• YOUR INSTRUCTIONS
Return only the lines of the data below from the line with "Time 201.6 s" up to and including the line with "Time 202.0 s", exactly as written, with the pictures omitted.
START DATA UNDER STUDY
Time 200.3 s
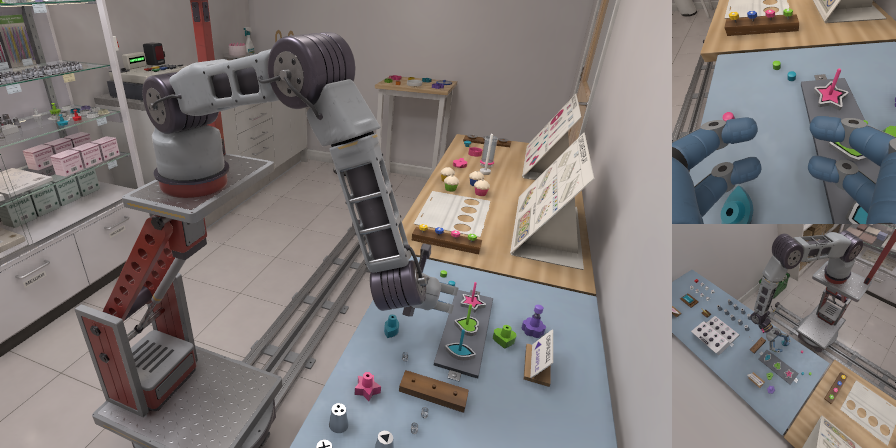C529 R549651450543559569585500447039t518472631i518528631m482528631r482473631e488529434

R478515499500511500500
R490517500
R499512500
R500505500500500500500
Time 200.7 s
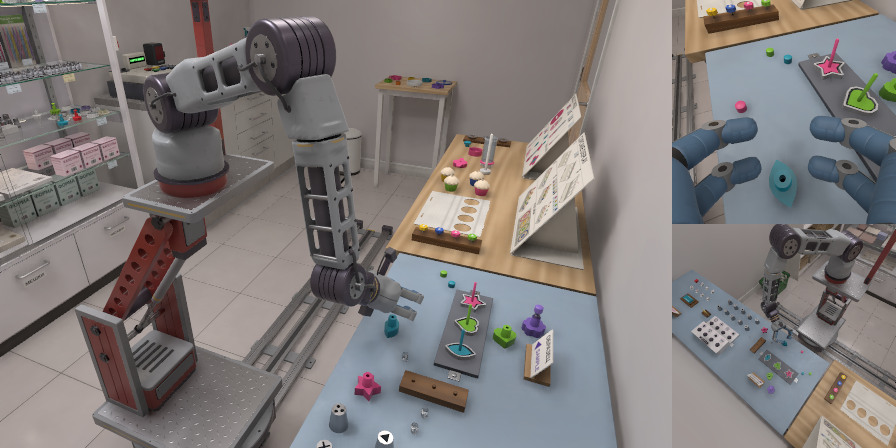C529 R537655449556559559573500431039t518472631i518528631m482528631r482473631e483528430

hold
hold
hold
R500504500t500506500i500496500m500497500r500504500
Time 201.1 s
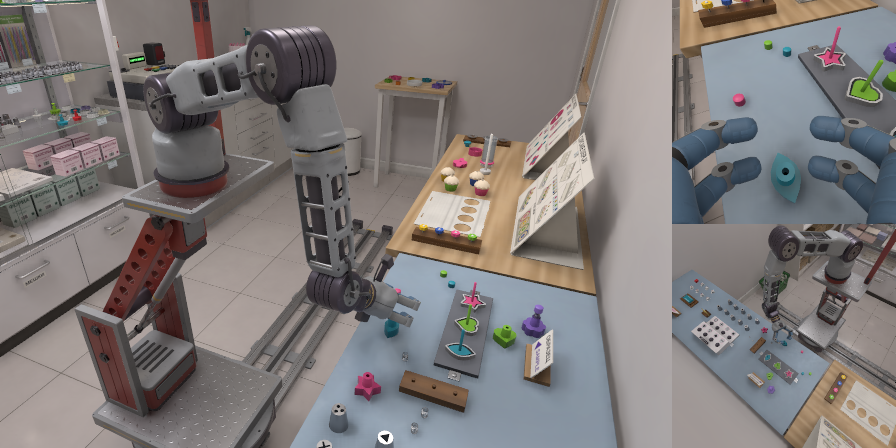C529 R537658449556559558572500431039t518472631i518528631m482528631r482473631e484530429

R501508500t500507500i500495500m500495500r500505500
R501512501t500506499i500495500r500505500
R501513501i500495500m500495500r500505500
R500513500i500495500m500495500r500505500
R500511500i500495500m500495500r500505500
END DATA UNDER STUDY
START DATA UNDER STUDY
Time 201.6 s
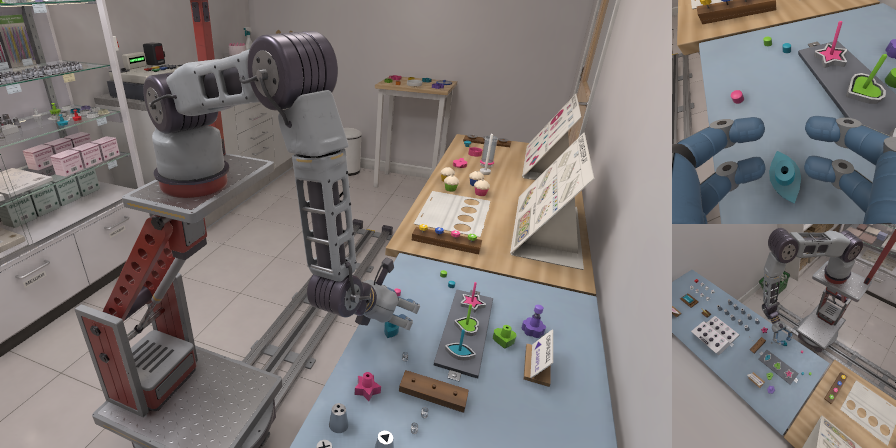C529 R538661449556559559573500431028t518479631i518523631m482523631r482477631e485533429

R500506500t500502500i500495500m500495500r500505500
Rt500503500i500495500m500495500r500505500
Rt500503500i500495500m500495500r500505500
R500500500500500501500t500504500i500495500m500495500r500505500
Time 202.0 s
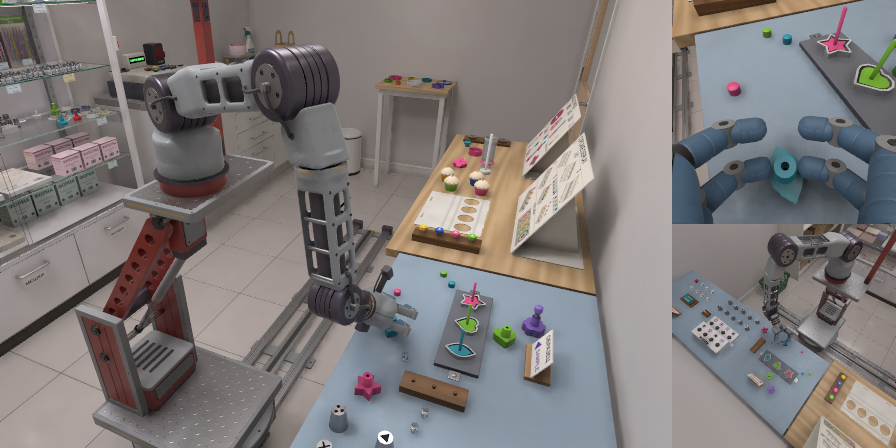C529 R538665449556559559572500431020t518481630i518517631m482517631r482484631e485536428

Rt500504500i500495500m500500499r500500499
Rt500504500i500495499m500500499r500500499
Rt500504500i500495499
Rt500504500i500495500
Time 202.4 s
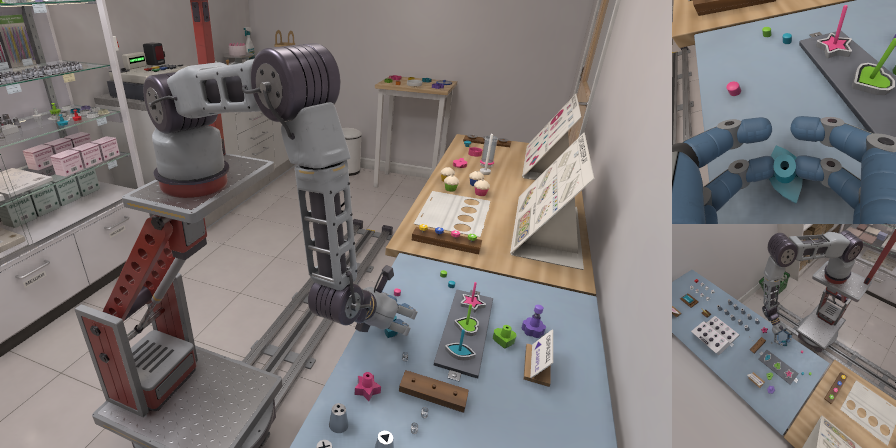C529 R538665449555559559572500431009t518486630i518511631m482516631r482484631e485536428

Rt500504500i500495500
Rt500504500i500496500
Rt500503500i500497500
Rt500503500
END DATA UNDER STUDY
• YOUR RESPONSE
Time 201.6 s
C529 R538661449556559559573500431028t518479631i518523631m482523631r482477631e485533429

R500506500t500502500i500495500m500495500r500505500
Rt500503500i500495500m500495500r500505500
Rt500503500i500495500m500495500r500505500
R500500500500500501500t500504500i500495500m500495500r500505500
Time 202.0 s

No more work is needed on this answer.